25 de setembro: Dia Internacional do Farmacêutico

Conheça um pouco sobre o trabalho dos farmacêuticos do HU-UFS.

Os farmacêuticos são os especialistas em medicamentos. Neste 25 de setembro, instituições de todo o mundo somam-se a esta homenagem. O farmacêutico desempenha um papel crucial em todos os níveis assistenciais. Com a sua vocação, sobretudo, educa para o uso responsável dos fármacos. No Dia Internacional do Farmacêutico, os profissionais do Hospital Universitário da Universidade Federal de Sergipe (HU-UFS), vinculado à Rede Ebserh, contam os detalhes das suas atuações em prol dos objetivos do hospital-escola.

 

“No Ambulatório do HU-UFS, temos três farmacêuticas: Grace, Celina e eu. Celina atua no ambulatório de oncologia. O trabalho que eu e Grace desempenhamos tem a ver com algumas atribuições que ajudam, principalmente, o aumento da adesão dos pacientes à farmacoterapia. Liberamos medicamentos antirretrovirais para tratamento de pacientes com vírus HIV. Liberamos também a Prep [profilaxia pré-exposição ao HIV] e o Pen Ve Oral [medicamento para prevenir infecções em crianças de zero a cinco anos diagnosticadas com anemia falciforme]. Além disso, realizamos, todas as quartas-feiras, acompanhamentos de pacientes com hepatite C: avaliamos e orientamos todos os pacientes que iniciarão ou que já estão em tratamento.
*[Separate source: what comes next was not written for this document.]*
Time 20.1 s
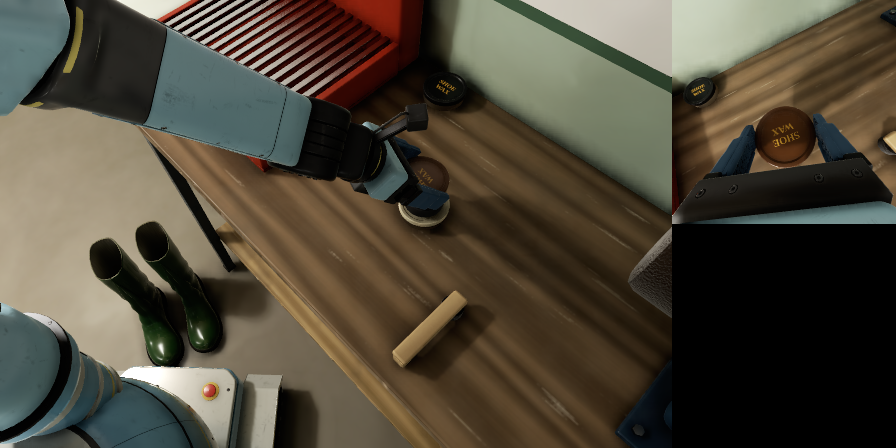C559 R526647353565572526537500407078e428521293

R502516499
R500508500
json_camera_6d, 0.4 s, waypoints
Por fim, realizamos acompanhamento farmacoterapêutico de pacientes encaminhados por vários especialistas, como pneumologistas e cardiologistas; e pacientes em uso de polifarmácia [vários medicamentos], com os quais trabalhamos para melhorar a adesão e responder melhor ao tratamento. Isso impacta diretamente na qualidade de vida dessas pacientes”.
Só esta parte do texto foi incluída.